NEW YORK (GenomeWeb) – Rice University said today it has reeled in a $1.1 million grant from the National Science Foundation to develop cloud computing tools for use in evolutionary genomics research.
Under the three-year grant, two Rice research teams will develop parallel-processing tools for studying how genes and genomes evolve across different species. The teams expect these open-source algorithms will enable other researchers with limited access to supercomputing resources but who can rent cloud computing time from firms such as Amazon or Microsoft to perform sophisticated computing techniques.
The statistical modeling programs they develop will be able to run parallel analyses on thousands of computers, and may make it possible to use large-scale analyses to trace genes at scales that were not previously practical, Rice said.

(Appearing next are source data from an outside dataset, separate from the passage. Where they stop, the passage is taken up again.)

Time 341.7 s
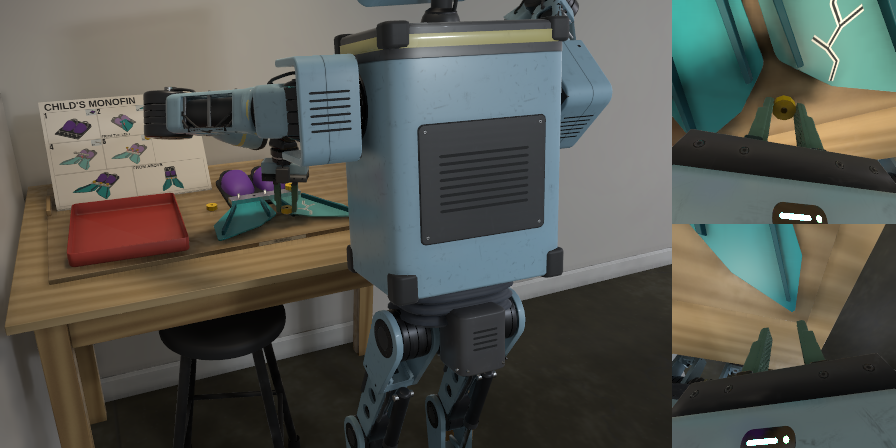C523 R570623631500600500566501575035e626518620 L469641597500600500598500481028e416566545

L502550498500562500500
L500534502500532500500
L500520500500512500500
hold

"We're doing basic analysis of evolutionary questions," said Luay Nakhleh, an associate professor of computer science at Rice and one of the project's leaders. "Evolutionary biologists sample taxa from across the tree of life. They want to know, for example, how a big group of plants may have evolved."
The researchers also plan to expand upon Bayesian inference techniques that enable biologists to incorporate prior knowledge into their analysis.

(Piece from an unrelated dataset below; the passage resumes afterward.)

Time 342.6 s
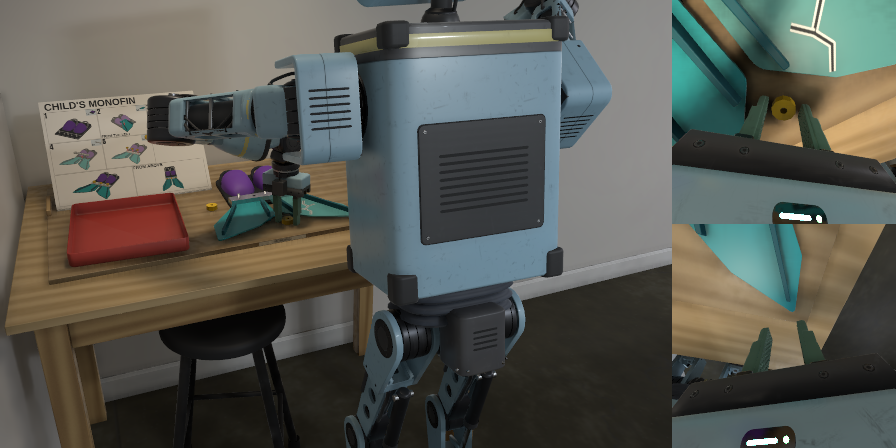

"Analyzing data sets with 10 or 20 gene sequences can easily take hundreds of hours," Nakhleh said. "But the tree of life has millions of sequences and is built from millions of species. There’s no way traditional Bayesian techniques are even going to get close to handling that."
Rice Associate Professor Christopher Jermaine, the project's other leader, said a problem that involves analyzing 50 organisms could require tens of thousands of hours of computing time. While that is "doable," trying to perform the same analyses with thousands or organisms would not be.
"We’re not talking about taking a one-day calculation and taking it down to minutes," Jermaine said. "We’re talking about potentially taking a years- or decades-long computation and making it feasible by changing the underlying algorithm and making it amenable to distributed computing."
Jermaine and Nakhleh want to create a turnkey software that will make it easy to use for biologists, Rice said.
"My impression is they want a very low bar to entry," Jermaine said. "If they have to write a lot of code or have to figure out how to use all these servers, they’re just not going to do it. Hopefully our solution will be as easy for biologists as pressing a return key."